A Test Suite Collection forks multiple OS sub-processes

I have made a GitHub project


Problem to solve

In the Katalon User forum, there is a topic “Stopping executing test collection in KRE”. The original poster wrote:

Tests are run manually via command line using KRE. Tests are in a test collection which comprises of around 100s of test suites which each test suite having around 200-300 data variations in data files. The tests would run more than 24 hours and sometimes there is a need to abort the remaining of the tests.
How do we cleanly stop the KRE tests? Observations by killing it via Ctrl-c would result to locked up Reports directory and sometimes tests are still running (by looking at resource monitor).

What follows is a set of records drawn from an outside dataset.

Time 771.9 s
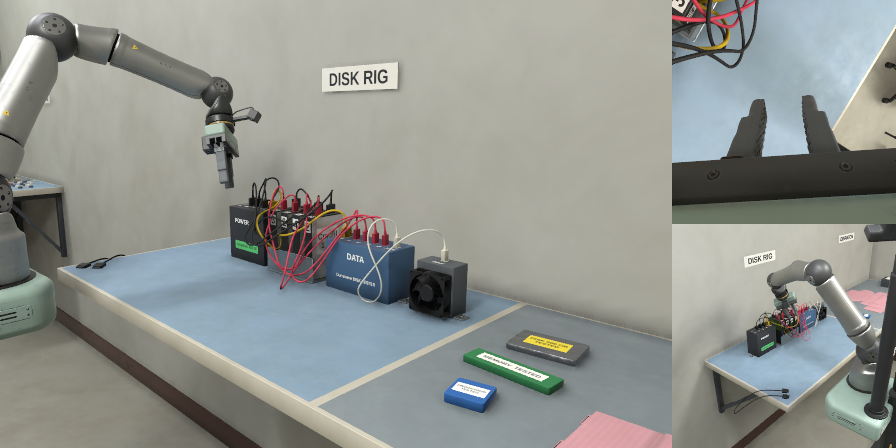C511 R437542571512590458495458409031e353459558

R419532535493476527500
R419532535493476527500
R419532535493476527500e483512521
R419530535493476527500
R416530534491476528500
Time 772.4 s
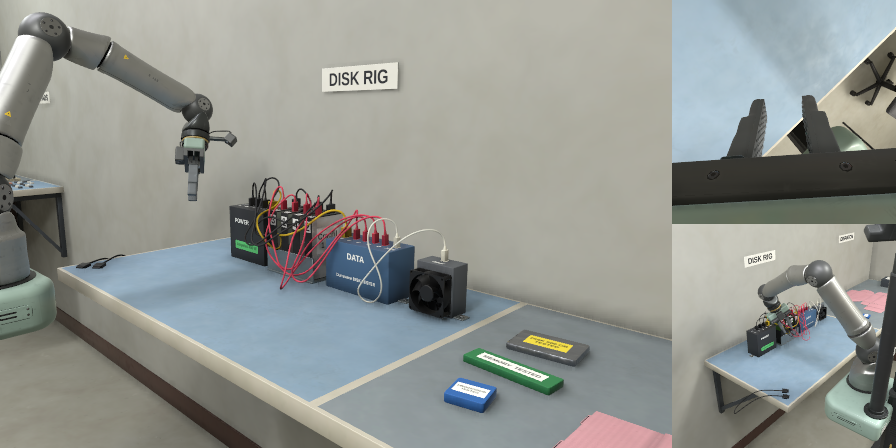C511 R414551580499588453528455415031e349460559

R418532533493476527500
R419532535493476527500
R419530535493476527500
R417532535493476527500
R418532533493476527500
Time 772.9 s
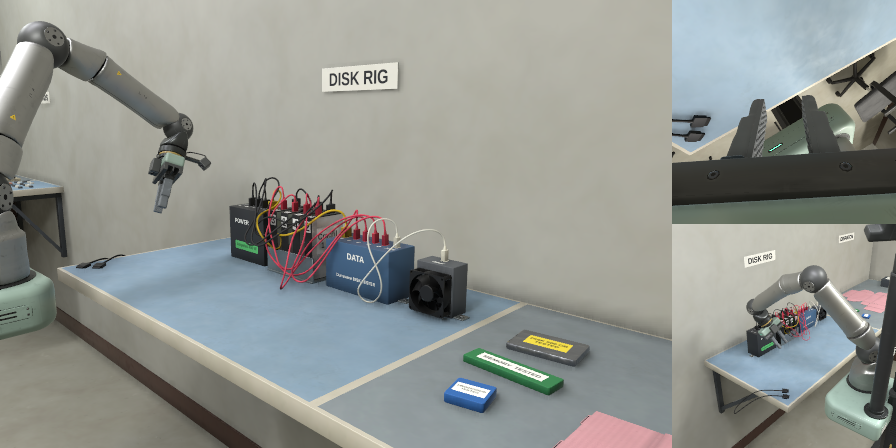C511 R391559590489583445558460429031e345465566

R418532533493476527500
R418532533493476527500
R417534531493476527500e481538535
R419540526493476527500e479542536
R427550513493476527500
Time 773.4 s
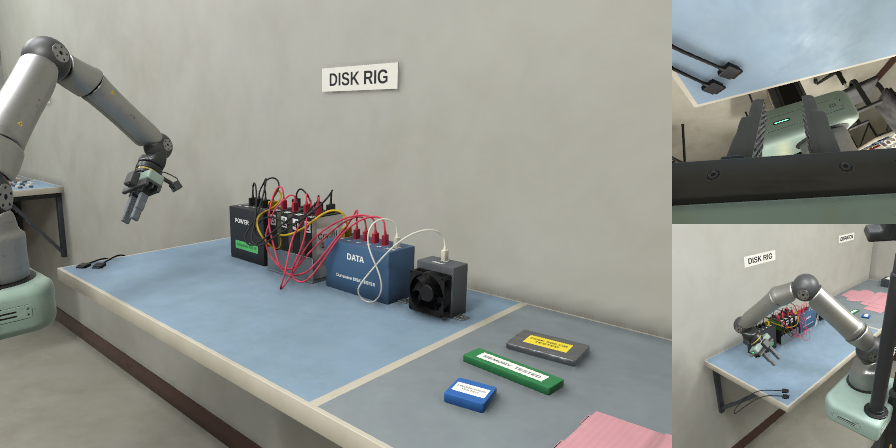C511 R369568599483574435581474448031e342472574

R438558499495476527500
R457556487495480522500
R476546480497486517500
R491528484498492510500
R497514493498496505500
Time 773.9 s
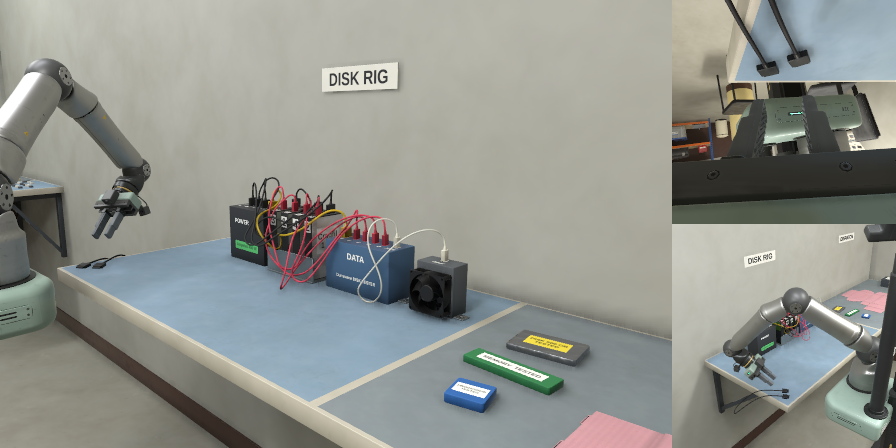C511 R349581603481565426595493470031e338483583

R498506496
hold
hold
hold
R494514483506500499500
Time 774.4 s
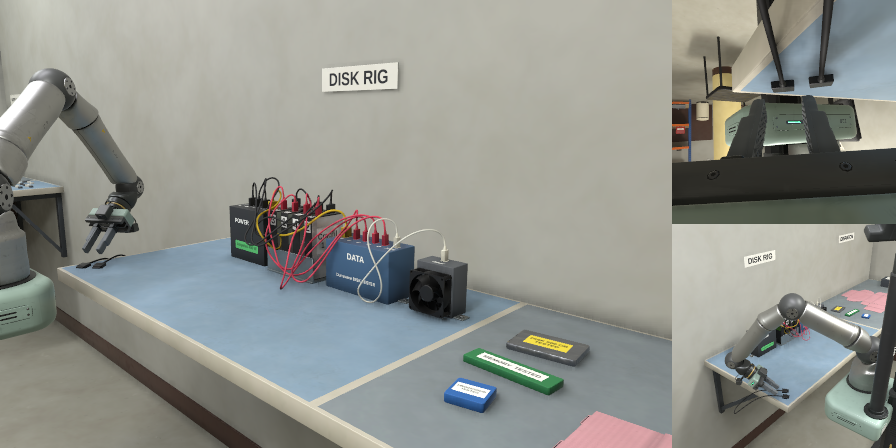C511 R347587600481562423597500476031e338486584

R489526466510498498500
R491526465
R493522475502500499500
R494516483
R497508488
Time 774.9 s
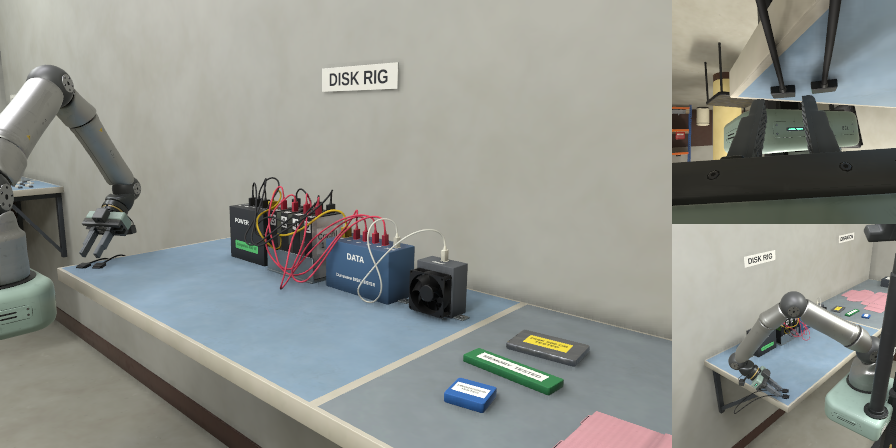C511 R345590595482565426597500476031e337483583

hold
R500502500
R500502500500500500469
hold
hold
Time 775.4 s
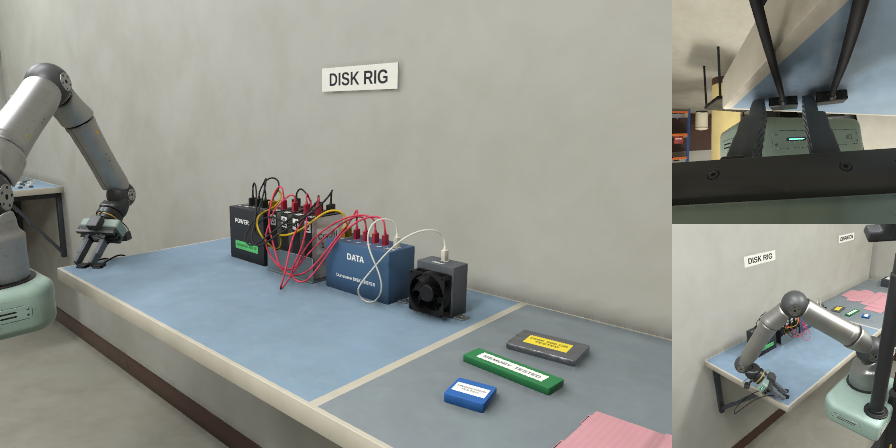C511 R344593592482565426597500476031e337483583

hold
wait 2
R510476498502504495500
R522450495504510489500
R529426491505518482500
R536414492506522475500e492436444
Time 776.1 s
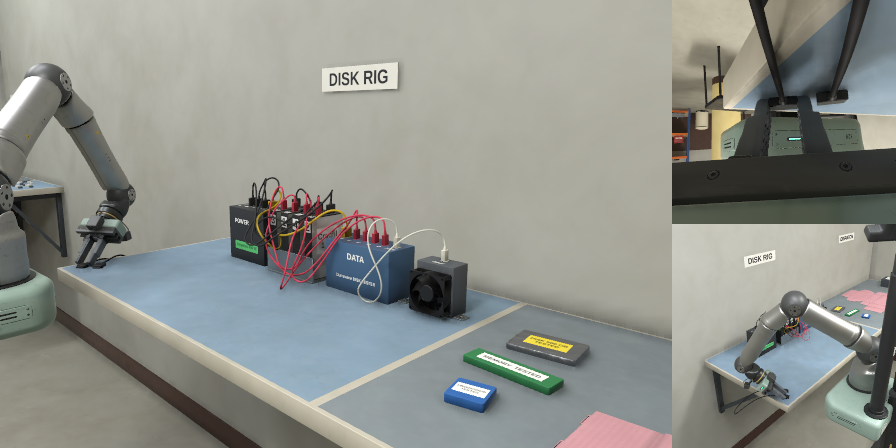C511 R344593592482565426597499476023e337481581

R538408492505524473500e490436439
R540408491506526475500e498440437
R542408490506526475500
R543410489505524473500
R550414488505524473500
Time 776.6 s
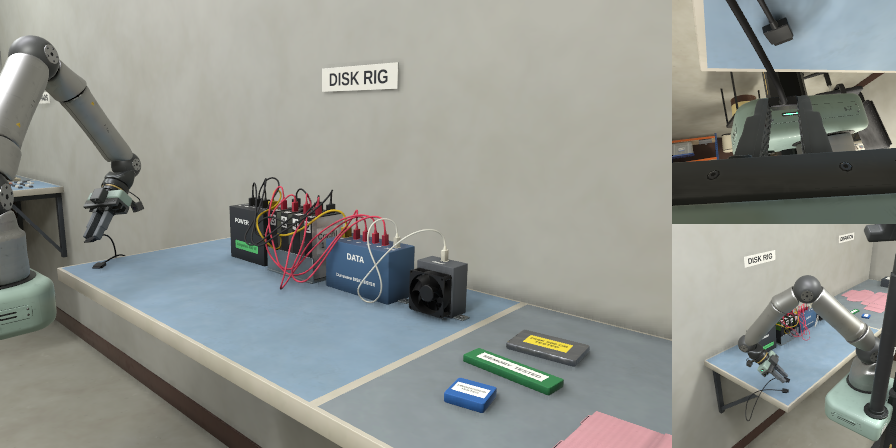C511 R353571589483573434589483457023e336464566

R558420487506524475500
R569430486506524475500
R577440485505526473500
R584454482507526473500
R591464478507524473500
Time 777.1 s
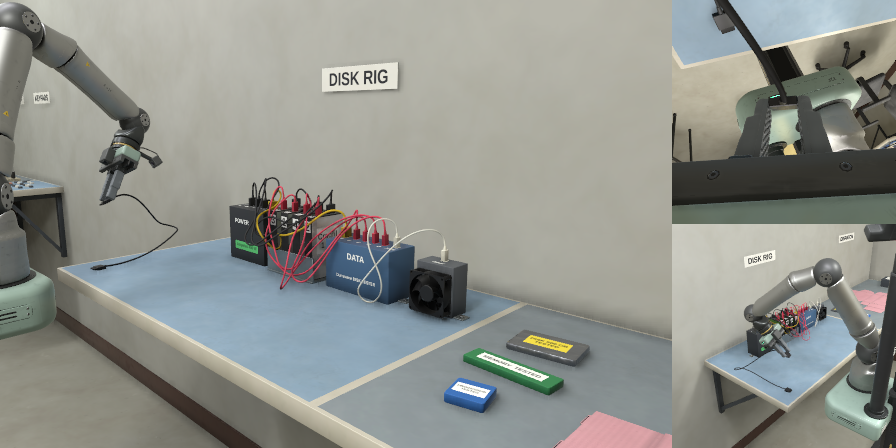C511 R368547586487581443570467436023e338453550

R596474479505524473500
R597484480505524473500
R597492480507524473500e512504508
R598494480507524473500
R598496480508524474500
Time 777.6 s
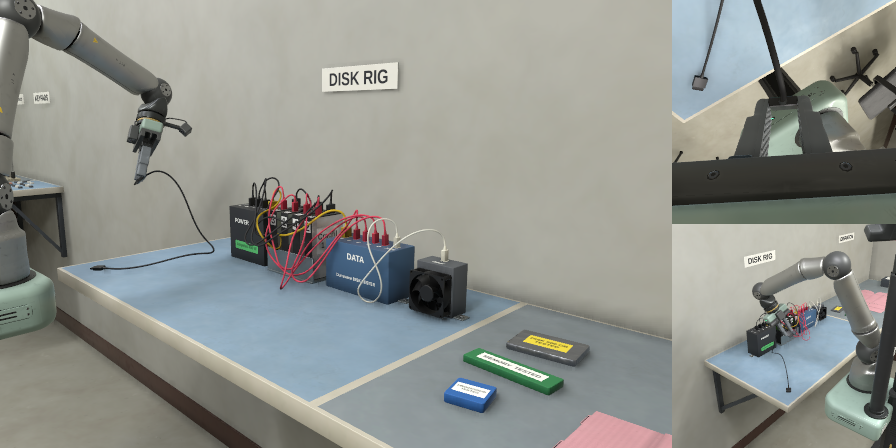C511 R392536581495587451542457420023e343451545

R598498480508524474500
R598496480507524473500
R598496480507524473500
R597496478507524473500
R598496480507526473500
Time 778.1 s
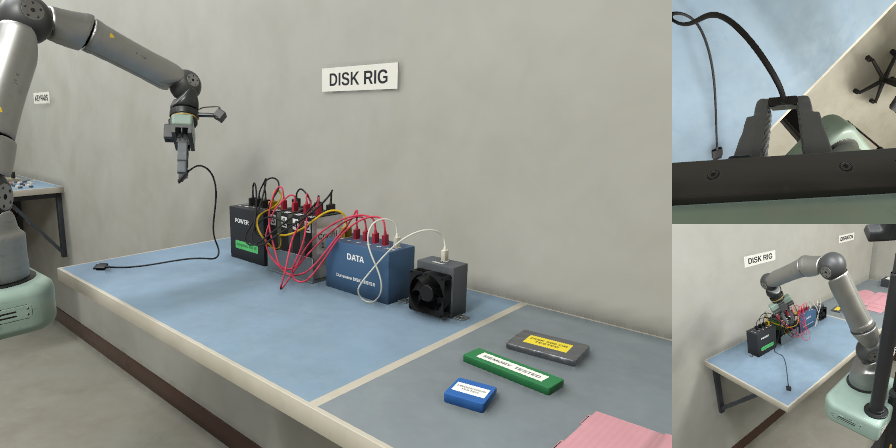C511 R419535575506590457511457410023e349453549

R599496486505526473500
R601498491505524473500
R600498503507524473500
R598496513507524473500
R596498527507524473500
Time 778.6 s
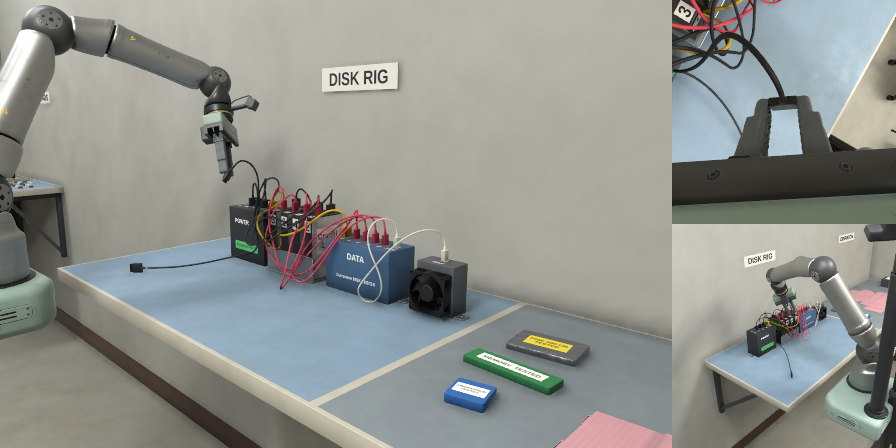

I presume that he did Ctrl-c to kill the OS process in which Katalon Runtime Engine are running.

It seems to me that he expects (wants) everything is gracefully terminated by killing that process by Ctrl-c, but things does not go like this. Why?

Why?

Katalon Runtime Engine (or similarly, Katalon Studio) runs in a single OS process.
When you run a Test Suite Collection which comprises 2 Test Suites,
the KRE process forks 2 subprocesses each of which Test Suite runs.
I am going to present you a demostration of this fact later.

OS will regard these 3 processes are independent.
Killing one of these 3 process does NOT automatically terminate other sub-processes.
Therefore, as the original post wrote, it is quite likely that we observe

“by killing it via Ctrl-c would result to locked up Reports directory and sometimes tests are still running”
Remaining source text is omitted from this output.